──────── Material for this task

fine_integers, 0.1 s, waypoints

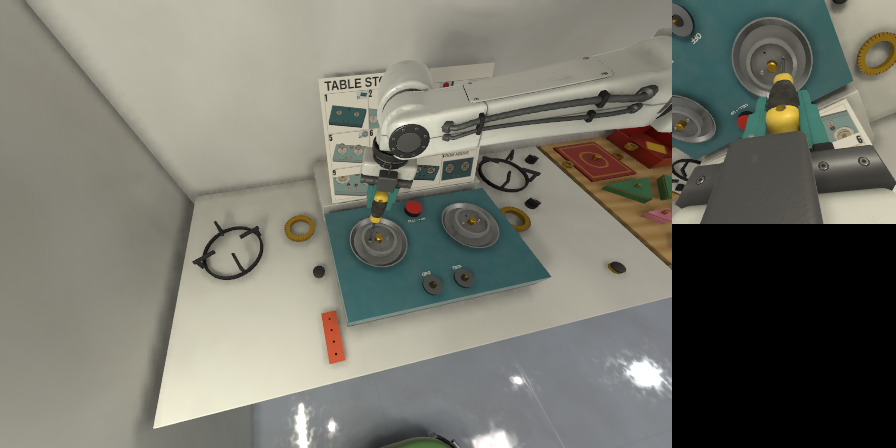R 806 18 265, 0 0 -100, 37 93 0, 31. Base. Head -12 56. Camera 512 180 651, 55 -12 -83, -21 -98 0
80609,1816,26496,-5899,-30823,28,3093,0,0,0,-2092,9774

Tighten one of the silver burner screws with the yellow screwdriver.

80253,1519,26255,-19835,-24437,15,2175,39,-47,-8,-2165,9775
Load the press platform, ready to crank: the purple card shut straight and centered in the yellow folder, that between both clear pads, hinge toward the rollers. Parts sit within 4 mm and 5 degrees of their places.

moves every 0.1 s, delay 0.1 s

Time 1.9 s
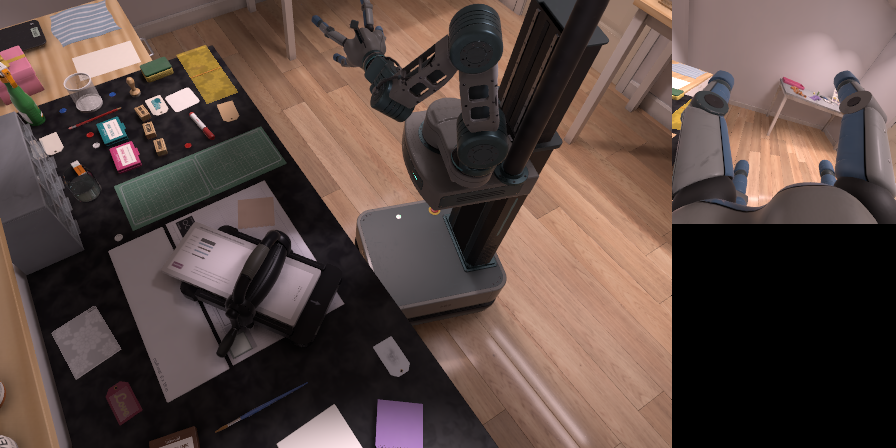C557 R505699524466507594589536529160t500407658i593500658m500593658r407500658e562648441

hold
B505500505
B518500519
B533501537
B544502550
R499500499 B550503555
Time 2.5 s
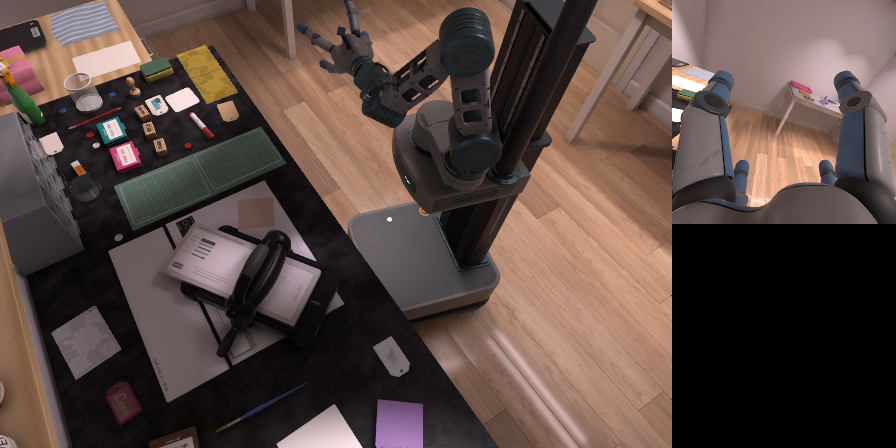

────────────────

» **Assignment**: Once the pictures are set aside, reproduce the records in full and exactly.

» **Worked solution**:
fine_integers, 0.1 s, waypoints

R 806 18 265, 0 0 -100, 37 93 0, 31. Base. Head -12 56. Camera 512 180 651, 55 -12 -83, -21 -98 0
80609,1816,26496,-5899,-30823,28,3093,0,0,0,-2092,9774

Tighten one of the silver burner screws with the yellow screwdriver.

80253,1519,26255,-19835,-24437,15,2175,39,-47,-8,-2165,9775
Load the press platform, ready to crank: the purple card shut straight and centered in the yellow folder, that between both clear pads, hinge toward the rollers. Parts sit within 4 mm and 5 degrees of their places.

moves every 0.1 s, delay 0.1 s

Time 1.9 s
C557 R505699524466507594589536529160t500407658i593500658m500593658r407500658e562648441

hold
B505500505
B518500519
B533501537
B544502550
R499500499 B550503555
Time 2.5 s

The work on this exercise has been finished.